Анея к Лушке даже оборачиваться не стала, фыркнула:
– Дома подождешь, мы по делу.
Конечно, сестрица обиженно надула губы, но мать на такие мелочи как недовольство дочери внимания не обращала, она принялась наказывать мне, во что одеться. Согласно ее ценным указаниям, получалось парадно, да не очень. Ясно, дресс-код изменен ввиду нецелесообразности обвешивания золотыми и серебряными побрякушками. В результате их все равно оказалось немало, но не столько, как первый раз.
Когда я была готова, тетка критически оглядела результат общих стараний моих и двух сенных девок и кивнула:
– Ладно.
Мы отправились пешком. Ясно, операция под грифом «Сов. секретно», не только Лушку не допустили, но и Трофима тоже. Сзади все же вышагивал один из дружинников, приданных Анее отцом для охраны, хотя я полагала, что тетка куда больше надеялась на свой авторитет, чем на его меч. Тетке то и дело кланялись, она с кем-то здоровалась.
На крыльце Успенского собора мы увидели богато одетых людей. Ясно, княжья семья. Оказалось, так и чуть не так. Вчерашнего знакомого Ингваря Игоревича среди них не было, скорее это младшая поросль князей.
Анея вдруг кивнула:
– Вот к кому мы пойдем. К Роману Ингваревичу Ты не гляди, что он молод – толков, как никто другой.
Я проследила за взглядом тетки и… пропала!
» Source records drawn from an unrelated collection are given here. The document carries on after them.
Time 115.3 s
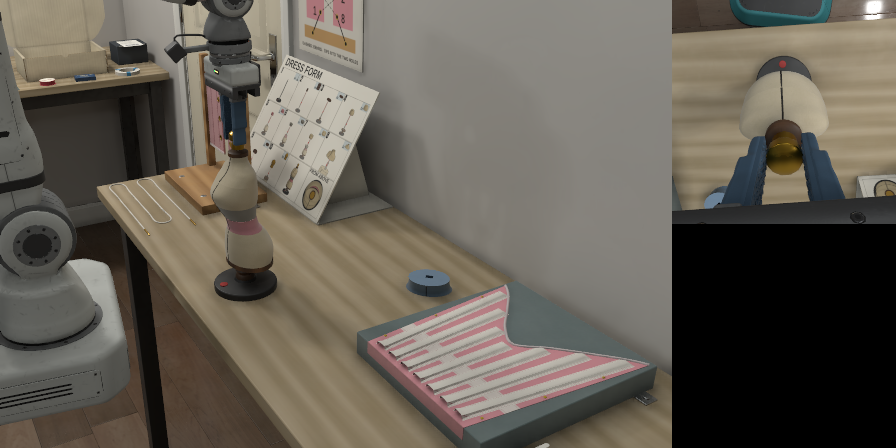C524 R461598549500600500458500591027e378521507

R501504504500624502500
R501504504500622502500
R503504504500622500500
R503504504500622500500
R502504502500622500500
Окончательно и бесповоротно! Потому что Роман Ингваревич олицетворял собой именно тот тип мужчин, от которого я без ума. Таким иногда изображают Александра Невского – высоким, стройным синеглазым красавцем с мужественным лицом (на сей раз это вовсе не признак предателя!) и спокойной уверенностью в каждом движении. Неужели красотка, стоящая чуть правее, его княгиня?! Стало так больно и горько… Конечно, влюбиться в князя с первого взгляда нелепо что для пятнадцатилетней дочери воеводы, что для тридцатилетней бизнес-леди из XXI века, но когда это сердце спрашивало?
– А… кто это рядом с ним?
– Князь Федор Юрьевич, сын Юрия Игоревича Рязанского.
– Нет, женщина?
– А… это княгиня Евпраксия.
Кажется, я с облегчением выдохнула. Та самая Евпраксия, что шагнет с высокого терема вниз с ребенком на руках, только чтобы не достаться татарам… А женщина и правда красавица, причем не русской, нездешней красотой. Понятно, она же византийка. Совершенный овал лица, большущие темные глаза, даже на расстоянии видно, что ресницы густые и длинные, на щеках нежный румянец. Погубить такую красоту! Вот гад! За одно это Батыя следовало бы кастрировать!
А Анея уже пробивалась сквозь толпу ближе к князю, сделав знак мне, чтобы не отставала. Я почти скорбно вздохнула: несчастная любовь мне и дома не нравилась, а уж в далеком тринадцатом…
– Здрав будь, князь Роман.
– И ты здравствуй, Анея Евсеевна, – поклон не только по необходимости, заметно, что больше из уважения.
– Князь Роман, разговор есть. Серьезный.
– Пойдем в терем.
– Нет, лучше подале. В домах лишние бревна есть, услышать могут.
– Кого мне бояться?
– Дело говорю.
– Ну хорошо, пойдем.
К этому времени я пробилась ближе и встала, не зная, можно ли подходить. Но тетка вдруг сделала знак, чтобы подошла.
– Князь Роман, ты моего брата Федора Евсеича помнишь?
– Как не помнить, все звал к себе в дружину, да он к черниговскому князю сбежал.
– Не к черниговскому, а в Козельск, – уточнила не терпящим возражений тоном Анея. – А это вот его дочь Настасья.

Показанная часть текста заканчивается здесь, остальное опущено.